I'd bring along Knoppix and try the following:
- What's the CPU speed? /proc/cpuinfo.
- How much memory? 'free'
- What's hard drive performance?
hdparm /dev/hda # show Knoppix's autoconfigured settings.
hdparm -tT /dev/hda # test actual performance.
The critical value is the second number, buffered disk reads. Good
values are in the 10 - 50+ MiB/s range. Anything < 1 MiB/s indicates
a pathalogically slow drive. I got *massive* system performance
boosts by swapping out a disk getting ~150 KiB/s (yes, kilobytes) for
one hitting 60-80 MiB/s.
I don't know how to apply drive tuning parameters under XP, but the
system should be using DMA at the least.
Another trick is to boot safe mode and compare performance.

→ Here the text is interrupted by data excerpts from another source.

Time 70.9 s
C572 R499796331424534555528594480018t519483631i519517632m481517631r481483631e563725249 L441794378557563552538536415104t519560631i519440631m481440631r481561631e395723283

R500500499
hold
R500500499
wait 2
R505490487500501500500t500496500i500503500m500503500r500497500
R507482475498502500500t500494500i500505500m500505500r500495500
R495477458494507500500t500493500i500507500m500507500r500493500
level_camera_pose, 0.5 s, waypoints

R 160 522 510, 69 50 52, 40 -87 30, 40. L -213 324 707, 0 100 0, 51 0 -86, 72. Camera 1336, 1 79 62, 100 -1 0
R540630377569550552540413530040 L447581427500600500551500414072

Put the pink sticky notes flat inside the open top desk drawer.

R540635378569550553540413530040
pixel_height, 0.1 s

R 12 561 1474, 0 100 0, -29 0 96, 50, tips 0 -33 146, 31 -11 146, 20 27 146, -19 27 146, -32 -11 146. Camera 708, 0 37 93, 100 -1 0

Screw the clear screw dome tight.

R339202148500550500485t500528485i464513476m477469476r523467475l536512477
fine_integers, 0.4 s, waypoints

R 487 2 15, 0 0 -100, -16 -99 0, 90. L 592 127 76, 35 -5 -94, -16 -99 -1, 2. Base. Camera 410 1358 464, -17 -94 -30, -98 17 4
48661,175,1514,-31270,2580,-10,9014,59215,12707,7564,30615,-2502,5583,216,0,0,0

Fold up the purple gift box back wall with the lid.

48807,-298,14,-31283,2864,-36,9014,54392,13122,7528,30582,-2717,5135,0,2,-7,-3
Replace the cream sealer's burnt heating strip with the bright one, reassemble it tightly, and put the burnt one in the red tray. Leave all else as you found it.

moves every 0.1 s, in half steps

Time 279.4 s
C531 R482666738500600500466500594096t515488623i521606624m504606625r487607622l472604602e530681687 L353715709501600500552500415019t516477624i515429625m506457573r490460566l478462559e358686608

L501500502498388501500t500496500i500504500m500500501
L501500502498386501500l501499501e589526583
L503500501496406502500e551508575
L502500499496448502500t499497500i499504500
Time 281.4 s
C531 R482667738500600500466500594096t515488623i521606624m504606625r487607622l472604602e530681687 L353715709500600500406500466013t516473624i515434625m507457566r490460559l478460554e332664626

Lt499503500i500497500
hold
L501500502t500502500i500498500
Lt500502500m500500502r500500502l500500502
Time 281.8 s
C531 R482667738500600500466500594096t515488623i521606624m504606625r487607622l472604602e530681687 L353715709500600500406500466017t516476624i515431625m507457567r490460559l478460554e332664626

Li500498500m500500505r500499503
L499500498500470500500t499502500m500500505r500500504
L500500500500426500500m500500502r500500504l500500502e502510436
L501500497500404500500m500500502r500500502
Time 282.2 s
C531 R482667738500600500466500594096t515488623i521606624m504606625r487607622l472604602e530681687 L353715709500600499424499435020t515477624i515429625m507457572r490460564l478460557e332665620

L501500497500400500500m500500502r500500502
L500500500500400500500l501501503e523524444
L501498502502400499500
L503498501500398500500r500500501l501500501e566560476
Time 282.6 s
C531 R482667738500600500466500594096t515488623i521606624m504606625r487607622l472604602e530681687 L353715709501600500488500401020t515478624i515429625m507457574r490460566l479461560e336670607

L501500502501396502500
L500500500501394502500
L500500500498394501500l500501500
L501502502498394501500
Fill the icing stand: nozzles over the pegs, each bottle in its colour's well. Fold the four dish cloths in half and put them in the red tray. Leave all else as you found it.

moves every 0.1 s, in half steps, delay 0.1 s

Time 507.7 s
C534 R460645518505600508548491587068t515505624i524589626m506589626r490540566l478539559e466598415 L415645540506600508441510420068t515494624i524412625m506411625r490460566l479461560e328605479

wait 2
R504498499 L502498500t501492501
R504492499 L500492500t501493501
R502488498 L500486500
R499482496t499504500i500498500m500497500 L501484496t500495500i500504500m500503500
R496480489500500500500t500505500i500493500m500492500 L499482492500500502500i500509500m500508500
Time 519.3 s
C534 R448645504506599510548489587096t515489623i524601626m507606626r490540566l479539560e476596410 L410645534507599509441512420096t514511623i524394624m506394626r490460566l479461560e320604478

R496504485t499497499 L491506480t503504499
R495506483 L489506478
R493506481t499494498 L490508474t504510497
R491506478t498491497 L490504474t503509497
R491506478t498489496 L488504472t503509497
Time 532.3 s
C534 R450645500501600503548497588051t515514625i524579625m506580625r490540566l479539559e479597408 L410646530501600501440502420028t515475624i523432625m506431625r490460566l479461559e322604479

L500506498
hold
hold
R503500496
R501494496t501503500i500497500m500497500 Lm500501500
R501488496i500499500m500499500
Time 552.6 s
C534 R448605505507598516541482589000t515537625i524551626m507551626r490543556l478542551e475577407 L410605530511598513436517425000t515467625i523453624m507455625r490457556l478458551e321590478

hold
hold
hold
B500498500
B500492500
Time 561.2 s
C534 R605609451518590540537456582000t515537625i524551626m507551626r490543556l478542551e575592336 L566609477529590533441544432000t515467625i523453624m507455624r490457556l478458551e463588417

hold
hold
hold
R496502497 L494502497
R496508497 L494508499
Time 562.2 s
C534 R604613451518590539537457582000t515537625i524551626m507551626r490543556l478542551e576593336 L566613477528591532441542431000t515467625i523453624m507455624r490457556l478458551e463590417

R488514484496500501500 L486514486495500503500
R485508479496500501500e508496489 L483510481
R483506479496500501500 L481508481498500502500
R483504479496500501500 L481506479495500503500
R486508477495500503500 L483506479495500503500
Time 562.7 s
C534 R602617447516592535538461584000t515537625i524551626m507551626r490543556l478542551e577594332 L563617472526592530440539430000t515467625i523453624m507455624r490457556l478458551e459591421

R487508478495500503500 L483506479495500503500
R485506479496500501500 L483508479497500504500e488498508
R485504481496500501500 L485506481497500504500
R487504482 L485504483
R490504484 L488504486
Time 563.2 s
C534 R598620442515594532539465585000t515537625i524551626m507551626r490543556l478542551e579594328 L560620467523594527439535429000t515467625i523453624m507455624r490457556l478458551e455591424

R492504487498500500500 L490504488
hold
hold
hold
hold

If it's
notably snappier, check RAM usage and running programs.
> The other thing to think about although this is nit picky is to look
> at the case cooling situation. Dell is very bad about this. You can
> download a free program(for home use) called Everest to check the ram
> performance and CPU temp.
Cooling won't affect performance. It will affect component longevity.
> Last tip, move files out of her profile, especially the desktop to
> increase the boot up speed.
Not a factor on Workstation / Workgroup boot. Matters in Domain boots.
WinXP Home Edition *CANNOT* do a domain boot.
Peace.
--
Karsten M. Self <kmself at ix.netcom.com> http://kmself.home.netcom.com/
What Part of "Gestalt" don't you understand?
The golden rule of technical design: complexity is the enemy.